The Boulder River is in many ways a smaller version of the Yellowstone. In the early spring it runs low and clear, and as it heads nearby in the high Beartooth Range runoff is often delayed, perhaps a good week or more later than the Yellowstone. Hiking in from a bridge access we find the same hatches and eager fish. Thus it follows that the Shields River is a miniature version of the Bolder, but with the added bonus of small stoneflies to match and eager cutts, browns and bows to catch in the rollicking upper section as it descends out of the Crazy Mountains. Closer to Livingston it becomes a classic valley stream with deep holes and long glides that hold fish bigger than one might dare imagine.

Spring is also prime time on the Lower Madison, with caddis on top and streamers below targeting those huge browns that always disappear for the year as soon as the fishing pressure builds, the water warms and the bikinis hatch.

When the Meadowlarks return, the local ranch ponds and lower elevation lakes have begun to thaw, and the big rainbows and brookies slowly cruise the shore lines providing great sight fishing with small nymphs and scuds. We never have better opportunities to stick real pond hogs than in the spring before the weeds get too thick. 

                  A quite typical pond brown.

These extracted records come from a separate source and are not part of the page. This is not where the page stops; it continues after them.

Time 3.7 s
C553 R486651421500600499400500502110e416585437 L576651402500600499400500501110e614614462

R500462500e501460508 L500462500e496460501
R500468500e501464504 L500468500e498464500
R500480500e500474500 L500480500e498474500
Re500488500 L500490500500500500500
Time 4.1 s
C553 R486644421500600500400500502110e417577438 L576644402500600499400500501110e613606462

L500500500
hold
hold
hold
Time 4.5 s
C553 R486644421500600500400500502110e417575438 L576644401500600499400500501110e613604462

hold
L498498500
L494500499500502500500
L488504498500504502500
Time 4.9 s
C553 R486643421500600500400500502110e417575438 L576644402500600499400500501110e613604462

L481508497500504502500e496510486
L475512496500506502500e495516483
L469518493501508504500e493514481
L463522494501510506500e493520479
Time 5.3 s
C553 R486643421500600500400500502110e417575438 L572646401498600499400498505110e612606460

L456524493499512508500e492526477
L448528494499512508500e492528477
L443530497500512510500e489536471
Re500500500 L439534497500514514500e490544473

Sitz Ranch.

When the rivers are running high, option one for many early season anglers are the spring creeks, with crystal waters and fish that are not yet the cynical feeders of summer. Often the early spring angler can have the creek to them selves, and at a reduced rod fee. Spring is the time for midges, baetis and scuds. And of course egg patterns, but fishing over the redds is discouraged as the actively spawning fish are too vulnerable and are busy repopulating our streams and rivers. Natural replenishment only is the rule for Montana’s wild waters… makes for hardy wild fish that figure out for them selves how many best fit a stretch of stream.

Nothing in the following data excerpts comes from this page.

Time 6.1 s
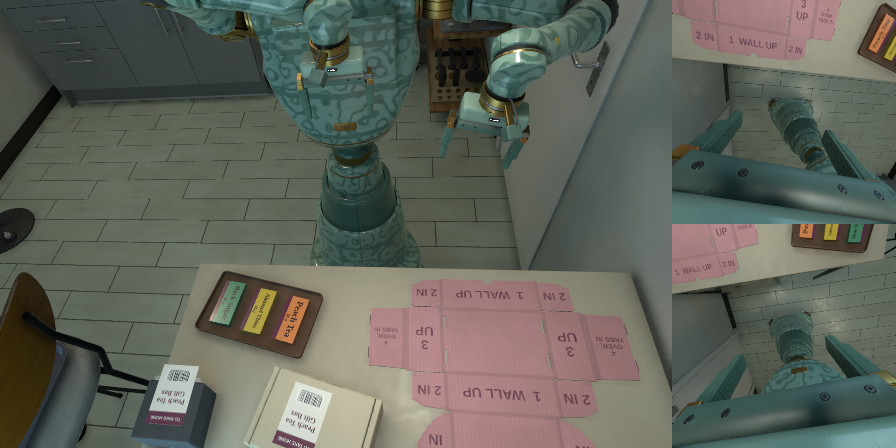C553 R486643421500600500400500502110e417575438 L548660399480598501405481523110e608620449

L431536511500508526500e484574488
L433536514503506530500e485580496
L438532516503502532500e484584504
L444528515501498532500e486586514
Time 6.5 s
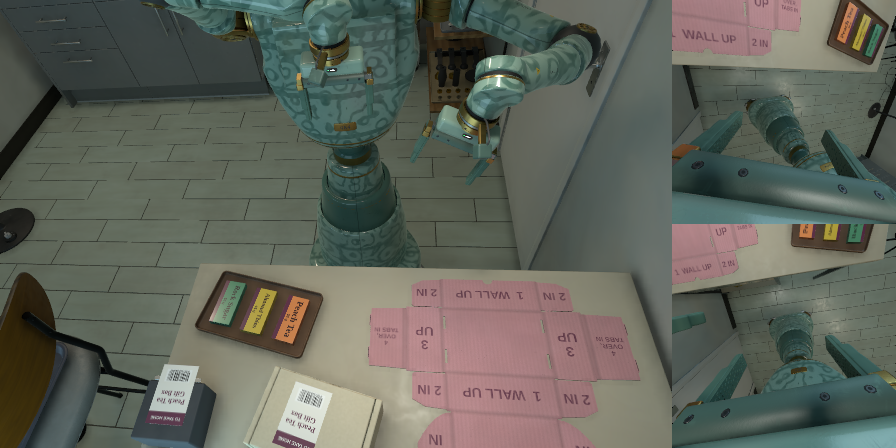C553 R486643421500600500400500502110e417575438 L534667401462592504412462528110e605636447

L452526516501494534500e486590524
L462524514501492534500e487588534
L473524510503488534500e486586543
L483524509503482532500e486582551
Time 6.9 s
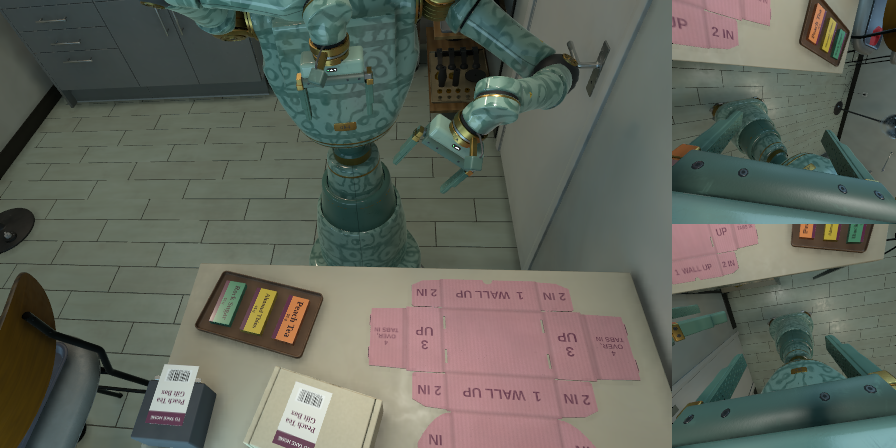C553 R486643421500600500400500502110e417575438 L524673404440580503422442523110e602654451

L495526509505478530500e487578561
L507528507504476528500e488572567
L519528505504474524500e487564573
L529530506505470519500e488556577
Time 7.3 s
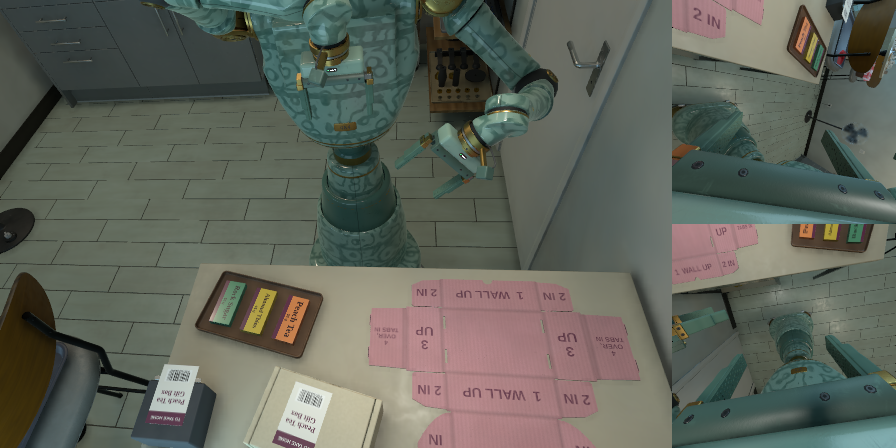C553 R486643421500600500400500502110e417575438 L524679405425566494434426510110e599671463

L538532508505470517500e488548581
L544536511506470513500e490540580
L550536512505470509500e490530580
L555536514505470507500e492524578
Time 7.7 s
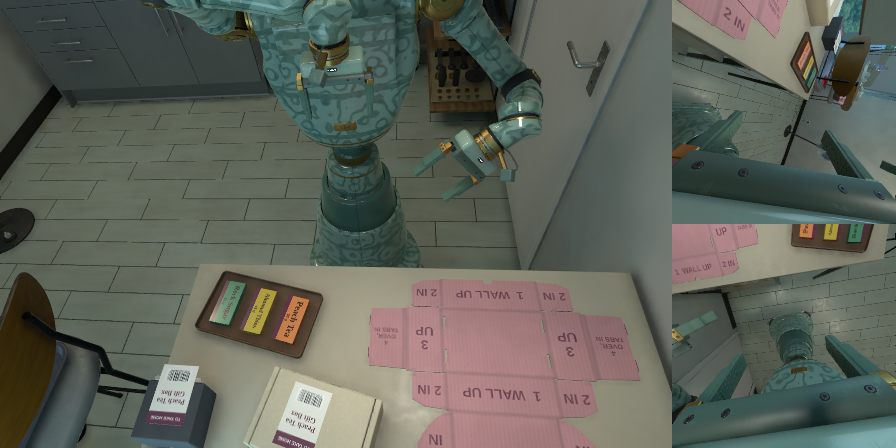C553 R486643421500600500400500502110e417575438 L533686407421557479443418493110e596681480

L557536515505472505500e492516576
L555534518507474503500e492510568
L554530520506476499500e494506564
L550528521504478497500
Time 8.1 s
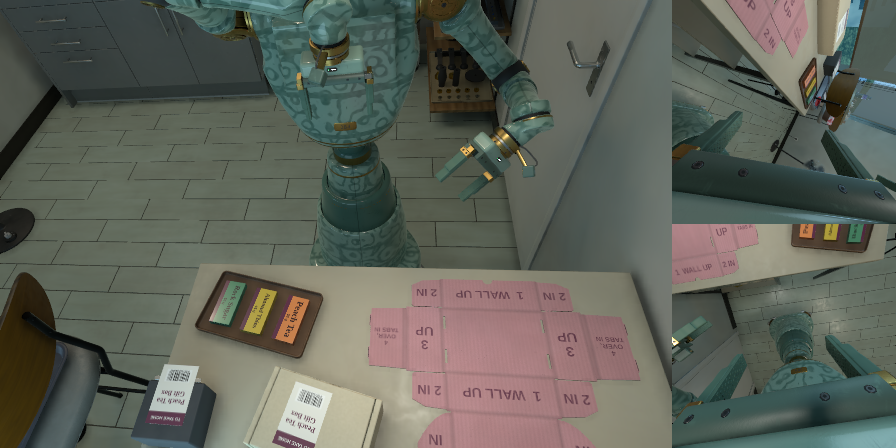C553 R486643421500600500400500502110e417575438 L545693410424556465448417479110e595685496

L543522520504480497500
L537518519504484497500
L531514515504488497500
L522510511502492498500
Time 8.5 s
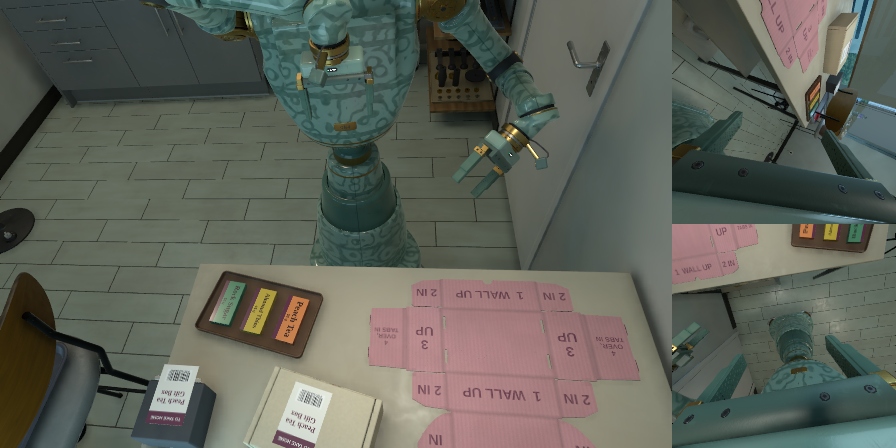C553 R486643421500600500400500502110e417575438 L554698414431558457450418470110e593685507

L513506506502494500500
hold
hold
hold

It is hard to decide between Armstrong’s, Nelson’s and DePuys at this time of year, as all offer good, but varied fishing. The lower end of DePuys will have river water backing into the pool. And with it, huge numbers of fish and caddis in from the main river. The stunning House Pond is clear of moss and dimpled with midging trout. Armstrong’s has resident bows and browns, easily seen feeding on midge larva in slow shallow water that later in the season becomes mossed over and unfishable. Spring is the time for delicately sight nymphing these areas. Nelson’s is a midge factory each spring, and is the only creek we regularly see clustering midges, making for some world class micro dry fly fishing. Spring is also when we have great access to McCoy’s Spring Creek, a bit of a drive but never a disappointment. Large fish, small pools, defined beats and a multitude of hatches in a meadow setting make this one of the premier Spring Creeks in the world.

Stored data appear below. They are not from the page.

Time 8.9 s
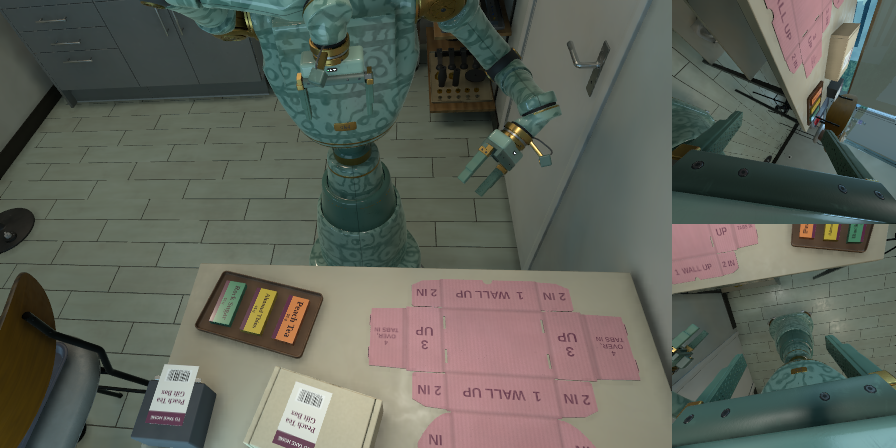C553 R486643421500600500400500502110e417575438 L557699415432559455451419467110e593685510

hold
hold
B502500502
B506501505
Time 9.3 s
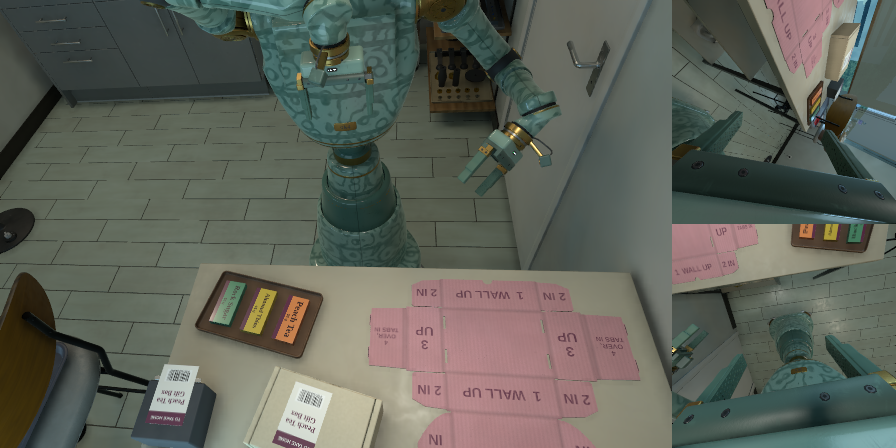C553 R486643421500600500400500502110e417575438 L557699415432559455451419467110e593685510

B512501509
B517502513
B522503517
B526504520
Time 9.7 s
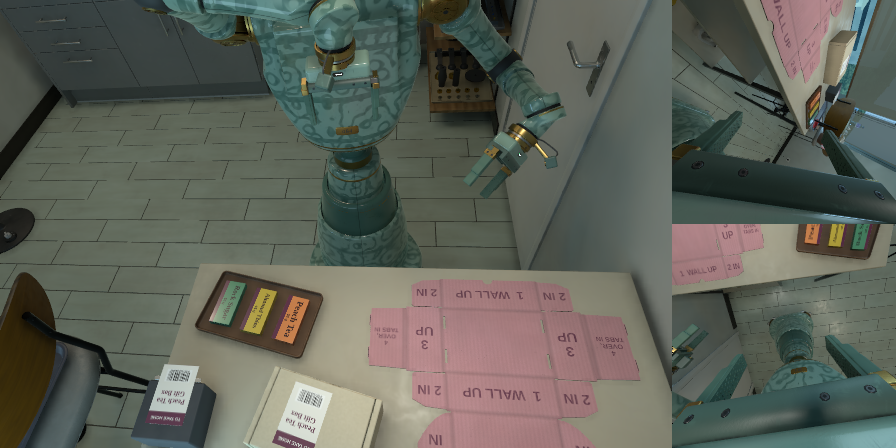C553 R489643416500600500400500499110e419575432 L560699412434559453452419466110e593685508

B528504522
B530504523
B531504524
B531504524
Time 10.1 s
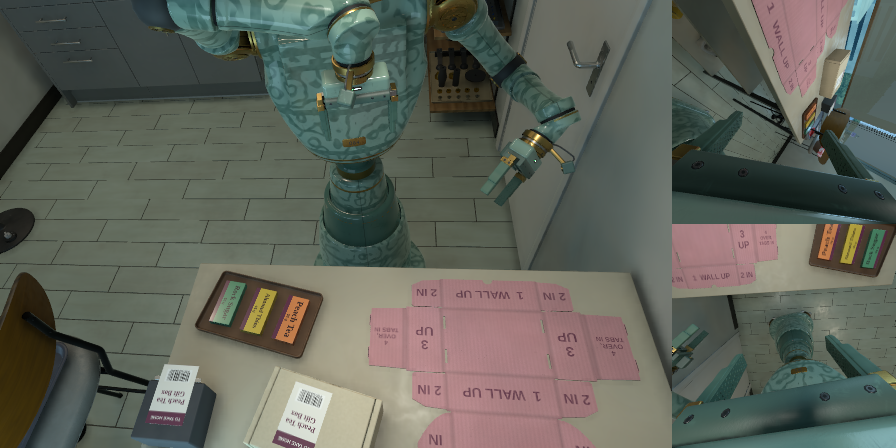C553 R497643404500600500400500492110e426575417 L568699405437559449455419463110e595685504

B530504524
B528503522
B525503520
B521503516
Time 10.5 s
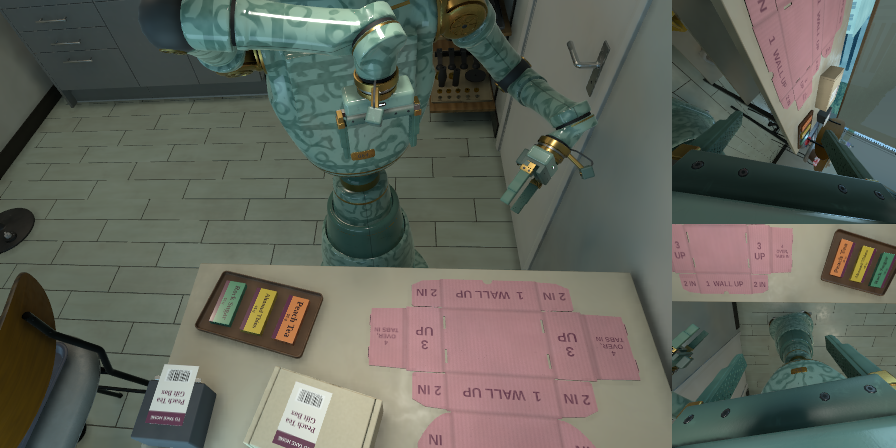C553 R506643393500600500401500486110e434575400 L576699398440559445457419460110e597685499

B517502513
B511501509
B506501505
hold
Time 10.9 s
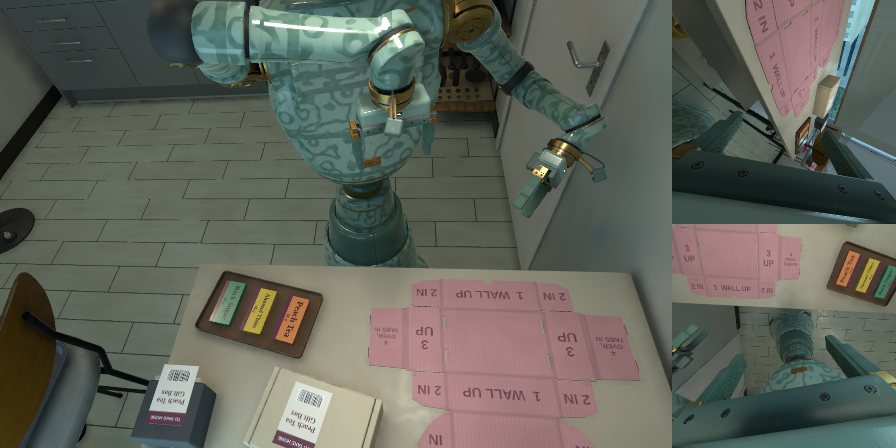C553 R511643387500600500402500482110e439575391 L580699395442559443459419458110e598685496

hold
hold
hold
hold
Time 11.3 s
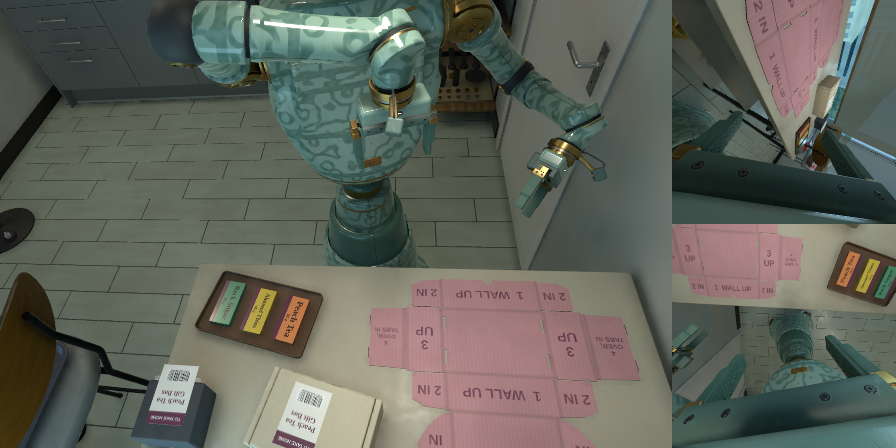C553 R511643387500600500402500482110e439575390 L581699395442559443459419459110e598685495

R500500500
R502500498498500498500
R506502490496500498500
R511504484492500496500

Spring fishing in our corner of Montana as you can see, is full of opportunity, most of it under utilized. Certainly we have variables such as weather to deal with but we also have options, and even a plan C at this time of the year could easily yield the fish of the season. The dichotomy of fishing in warm spring sunshine, fresh green grass poking through the dead, surrounded by blazing white peaks against the bluest of skies certainly is amongst the most invigorating fishing experiences possible. You just sit back, breath the crisp air and pity the poor guy stuck in an office or sitting in front of that contrail 30,000 ft overhead.

This is when the guides fish, welcome to our world!